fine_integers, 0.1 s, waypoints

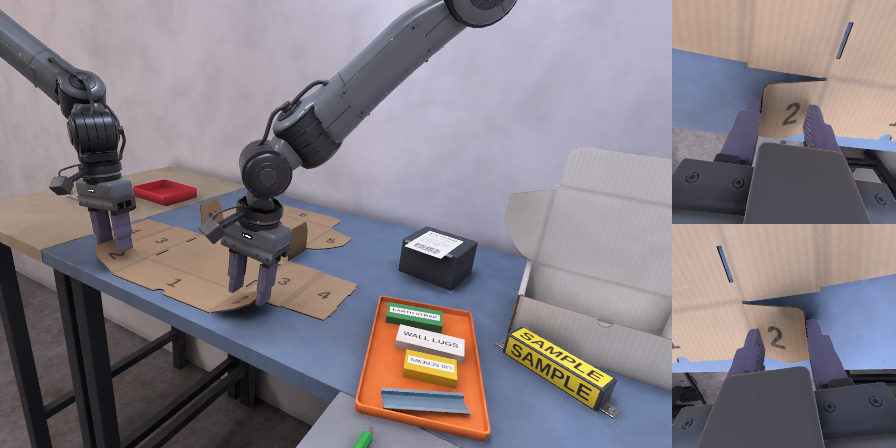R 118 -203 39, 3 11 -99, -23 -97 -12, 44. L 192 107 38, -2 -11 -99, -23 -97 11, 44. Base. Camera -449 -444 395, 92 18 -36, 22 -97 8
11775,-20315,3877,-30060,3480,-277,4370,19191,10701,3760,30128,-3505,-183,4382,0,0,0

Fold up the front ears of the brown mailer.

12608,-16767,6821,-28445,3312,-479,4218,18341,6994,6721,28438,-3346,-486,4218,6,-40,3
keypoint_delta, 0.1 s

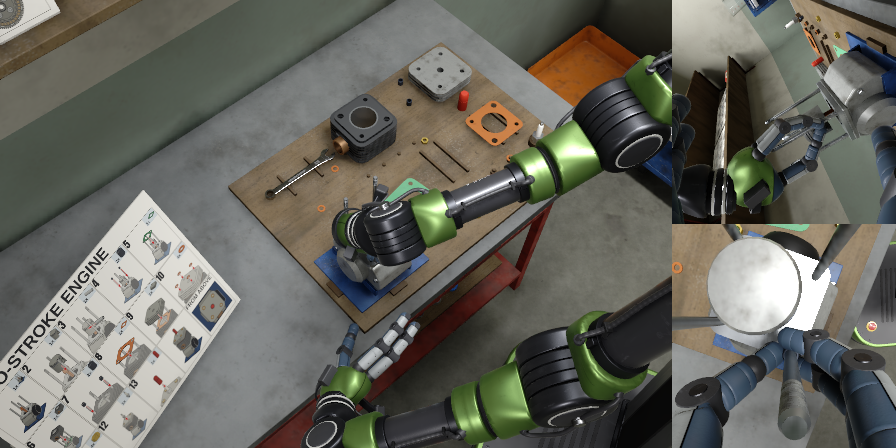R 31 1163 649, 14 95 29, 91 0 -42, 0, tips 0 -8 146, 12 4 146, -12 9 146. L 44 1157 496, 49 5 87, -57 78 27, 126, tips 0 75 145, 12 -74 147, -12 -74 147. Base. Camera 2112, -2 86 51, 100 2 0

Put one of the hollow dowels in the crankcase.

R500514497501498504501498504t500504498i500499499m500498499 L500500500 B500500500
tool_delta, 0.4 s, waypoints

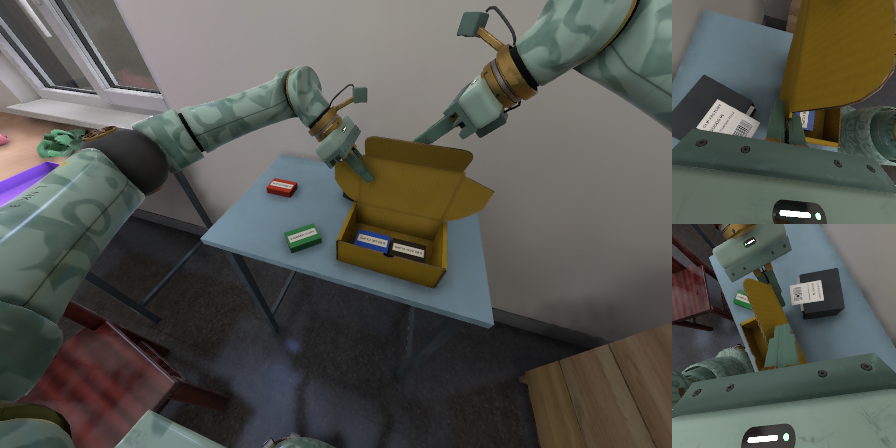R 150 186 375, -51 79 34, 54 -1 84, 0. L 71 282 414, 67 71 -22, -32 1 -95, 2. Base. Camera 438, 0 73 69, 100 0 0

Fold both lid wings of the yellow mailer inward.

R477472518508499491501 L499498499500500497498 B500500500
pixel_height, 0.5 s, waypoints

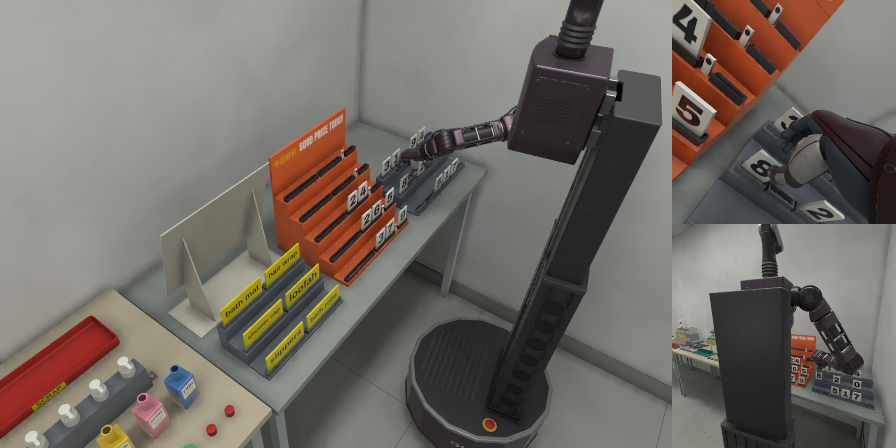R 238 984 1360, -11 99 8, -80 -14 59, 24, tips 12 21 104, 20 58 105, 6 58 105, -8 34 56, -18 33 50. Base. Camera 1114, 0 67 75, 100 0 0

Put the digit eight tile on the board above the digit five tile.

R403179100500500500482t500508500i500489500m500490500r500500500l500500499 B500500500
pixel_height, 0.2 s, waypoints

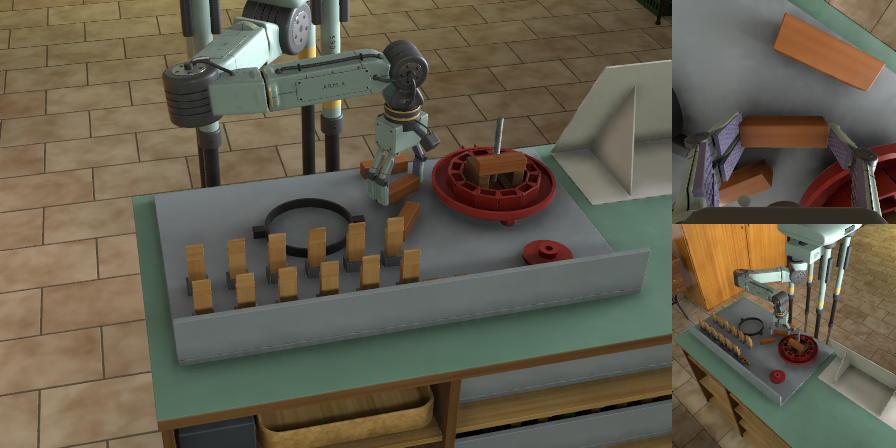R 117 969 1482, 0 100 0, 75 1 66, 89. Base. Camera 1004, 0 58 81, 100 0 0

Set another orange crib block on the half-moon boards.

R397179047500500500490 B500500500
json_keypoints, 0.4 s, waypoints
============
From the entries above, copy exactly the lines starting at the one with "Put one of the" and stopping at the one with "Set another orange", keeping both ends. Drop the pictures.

Put one of the hollow dowels in the crankcase.

R500514497501498504501498504t500504498i500499499m500498499 L500500500 B500500500
tool_delta, 0.4 s, waypoints

R 150 186 375, -51 79 34, 54 -1 84, 0. L 71 282 414, 67 71 -22, -32 1 -95, 2. Base. Camera 438, 0 73 69, 100 0 0

Fold both lid wings of the yellow mailer inward.

R477472518508499491501 L499498499500500497498 B500500500
pixel_height, 0.5 s, waypoints

R 238 984 1360, -11 99 8, -80 -14 59, 24, tips 12 21 104, 20 58 105, 6 58 105, -8 34 56, -18 33 50. Base. Camera 1114, 0 67 75, 100 0 0

Put the digit eight tile on the board above the digit five tile.

R403179100500500500482t500508500i500489500m500490500r500500500l500500499 B500500500
pixel_height, 0.2 s, waypoints

R 117 969 1482, 0 100 0, 75 1 66, 89. Base. Camera 1004, 0 58 81, 100 0 0

Set another orange crib block on the half-moon boards.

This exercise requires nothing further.